For each emulated trial, we used a propensity score framework with baseline covariates to balance the treated and control groups⁹⁹. For each trial, a 1:1 nearest-neighbor matching was performed to build the matched control group⁹⁹. The covariate balance after propensity score matching was assessed using the absolute standardized mean difference (SMD)¹⁰⁰. For each covariate, it was considered balanced if its SMD(le)0.2, and the treated and control group were balanced if only no more than 2% covariates were not balanced¹⁰¹. To enhance robustness of the analysis, we created 100 emulated trials for each tested drug. Tested drugs that had <10 successfully balanced trials were excluded for analysis.

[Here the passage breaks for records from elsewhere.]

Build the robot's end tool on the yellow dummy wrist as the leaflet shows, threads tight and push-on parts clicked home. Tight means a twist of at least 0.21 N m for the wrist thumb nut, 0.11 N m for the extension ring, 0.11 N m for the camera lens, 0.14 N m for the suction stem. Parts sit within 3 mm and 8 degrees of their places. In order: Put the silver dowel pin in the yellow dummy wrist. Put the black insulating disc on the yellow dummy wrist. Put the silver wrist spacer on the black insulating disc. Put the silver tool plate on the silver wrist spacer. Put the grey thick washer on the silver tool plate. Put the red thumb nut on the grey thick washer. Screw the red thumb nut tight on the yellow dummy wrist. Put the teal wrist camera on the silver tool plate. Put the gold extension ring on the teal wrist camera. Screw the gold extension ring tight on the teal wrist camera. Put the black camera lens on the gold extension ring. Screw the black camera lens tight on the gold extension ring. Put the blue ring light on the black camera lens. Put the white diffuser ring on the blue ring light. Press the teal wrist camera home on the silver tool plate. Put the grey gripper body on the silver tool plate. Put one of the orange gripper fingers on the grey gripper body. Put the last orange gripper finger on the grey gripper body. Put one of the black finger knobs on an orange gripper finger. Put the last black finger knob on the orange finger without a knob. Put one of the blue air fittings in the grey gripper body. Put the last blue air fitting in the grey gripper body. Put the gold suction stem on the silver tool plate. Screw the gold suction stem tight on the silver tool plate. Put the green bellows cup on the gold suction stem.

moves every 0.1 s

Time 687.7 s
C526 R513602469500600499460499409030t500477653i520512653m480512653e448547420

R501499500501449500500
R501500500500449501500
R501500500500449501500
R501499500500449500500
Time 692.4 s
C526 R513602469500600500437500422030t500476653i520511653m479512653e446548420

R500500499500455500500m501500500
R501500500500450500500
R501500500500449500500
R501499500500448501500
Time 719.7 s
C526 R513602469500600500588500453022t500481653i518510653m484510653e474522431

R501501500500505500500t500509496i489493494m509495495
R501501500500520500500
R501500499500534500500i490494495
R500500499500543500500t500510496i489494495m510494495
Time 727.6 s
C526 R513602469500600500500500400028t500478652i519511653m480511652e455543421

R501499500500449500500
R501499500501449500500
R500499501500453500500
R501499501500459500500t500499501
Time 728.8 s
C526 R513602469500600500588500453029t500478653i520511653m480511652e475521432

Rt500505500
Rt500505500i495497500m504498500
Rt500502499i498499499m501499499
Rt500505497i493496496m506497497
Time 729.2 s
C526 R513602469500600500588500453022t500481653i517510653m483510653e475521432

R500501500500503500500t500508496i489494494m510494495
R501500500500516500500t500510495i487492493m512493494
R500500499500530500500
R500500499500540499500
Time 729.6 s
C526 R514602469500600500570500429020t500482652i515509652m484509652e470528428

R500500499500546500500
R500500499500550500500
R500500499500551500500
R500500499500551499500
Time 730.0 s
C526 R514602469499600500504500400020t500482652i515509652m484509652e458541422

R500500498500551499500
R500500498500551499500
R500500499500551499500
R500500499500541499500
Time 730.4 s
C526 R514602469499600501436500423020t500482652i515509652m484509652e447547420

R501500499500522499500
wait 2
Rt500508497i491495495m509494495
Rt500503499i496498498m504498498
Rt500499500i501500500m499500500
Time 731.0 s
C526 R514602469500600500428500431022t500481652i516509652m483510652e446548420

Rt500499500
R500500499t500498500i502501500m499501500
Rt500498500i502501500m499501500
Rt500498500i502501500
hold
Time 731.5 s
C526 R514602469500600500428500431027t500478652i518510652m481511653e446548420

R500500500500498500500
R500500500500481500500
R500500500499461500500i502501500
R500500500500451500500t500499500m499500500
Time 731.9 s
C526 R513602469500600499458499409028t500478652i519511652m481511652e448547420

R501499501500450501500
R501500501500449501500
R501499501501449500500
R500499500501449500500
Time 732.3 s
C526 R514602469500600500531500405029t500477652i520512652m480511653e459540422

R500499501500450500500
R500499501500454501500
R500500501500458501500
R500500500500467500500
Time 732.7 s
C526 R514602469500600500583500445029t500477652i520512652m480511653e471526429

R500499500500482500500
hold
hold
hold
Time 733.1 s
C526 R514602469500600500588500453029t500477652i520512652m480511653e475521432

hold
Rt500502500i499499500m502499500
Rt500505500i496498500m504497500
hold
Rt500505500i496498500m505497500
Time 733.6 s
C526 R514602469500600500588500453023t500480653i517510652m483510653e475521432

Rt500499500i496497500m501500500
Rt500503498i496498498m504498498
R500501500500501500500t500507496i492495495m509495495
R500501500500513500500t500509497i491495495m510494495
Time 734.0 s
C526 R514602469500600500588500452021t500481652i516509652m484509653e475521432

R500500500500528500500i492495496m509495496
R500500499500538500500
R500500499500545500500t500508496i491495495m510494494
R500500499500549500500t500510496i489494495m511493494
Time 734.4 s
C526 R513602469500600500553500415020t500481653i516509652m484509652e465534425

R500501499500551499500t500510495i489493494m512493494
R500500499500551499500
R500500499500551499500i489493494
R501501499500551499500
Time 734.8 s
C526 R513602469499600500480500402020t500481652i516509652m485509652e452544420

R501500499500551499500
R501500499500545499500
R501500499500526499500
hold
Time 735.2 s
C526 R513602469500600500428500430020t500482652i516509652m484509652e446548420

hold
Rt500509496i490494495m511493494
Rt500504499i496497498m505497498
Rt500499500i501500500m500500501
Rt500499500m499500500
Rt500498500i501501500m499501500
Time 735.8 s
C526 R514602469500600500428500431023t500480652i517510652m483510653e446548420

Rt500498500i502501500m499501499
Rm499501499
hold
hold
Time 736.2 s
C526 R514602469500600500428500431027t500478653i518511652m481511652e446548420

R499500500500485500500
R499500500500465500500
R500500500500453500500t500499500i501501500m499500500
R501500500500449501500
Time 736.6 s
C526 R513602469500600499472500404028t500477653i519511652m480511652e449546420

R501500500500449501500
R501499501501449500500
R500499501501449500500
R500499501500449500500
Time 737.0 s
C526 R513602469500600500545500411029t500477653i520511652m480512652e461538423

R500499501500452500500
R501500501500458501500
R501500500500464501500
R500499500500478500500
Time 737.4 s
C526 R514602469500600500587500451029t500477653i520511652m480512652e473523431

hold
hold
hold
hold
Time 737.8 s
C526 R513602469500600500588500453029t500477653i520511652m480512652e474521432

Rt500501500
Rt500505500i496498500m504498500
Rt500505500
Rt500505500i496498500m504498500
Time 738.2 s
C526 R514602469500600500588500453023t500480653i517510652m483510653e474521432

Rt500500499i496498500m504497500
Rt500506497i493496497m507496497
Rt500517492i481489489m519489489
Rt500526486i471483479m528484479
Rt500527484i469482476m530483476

Treatment effect estimation

For each tested drug, we estimated drug treatment effect for each balanced trial by calculating the hazard ratio (HR) using a Cox proportional hazard model¹⁰², comparing the risk to develop a specific outcome between the treated and control groups. We reported the median HR with 95% confidence intervals (CI) obtained by bootstrapping¹⁰³. A hazard ratio <1 indicated the tested drug can reduce risk to develop a specific outcome and a P value < 0.05 was considered as statistically significant. The trial emulation pipeline for treatment effect estimation was implemented using Python packages psmpy v0.3.13¹⁰⁴ for propensity score framework and lifelines v0.27¹⁰⁵ for the Cox proportional hazard model.

Statistical test

During the multi-omics validation of pdRGs, we applied Fisher’s test to examine whether the proposed pdRGs were significantly enriched in the relevant evidence gene set. We took all genes (~17k) involved in human interactome network as background for this statistic test (significant if p < 0.05). This was executed on an R v4.3.1.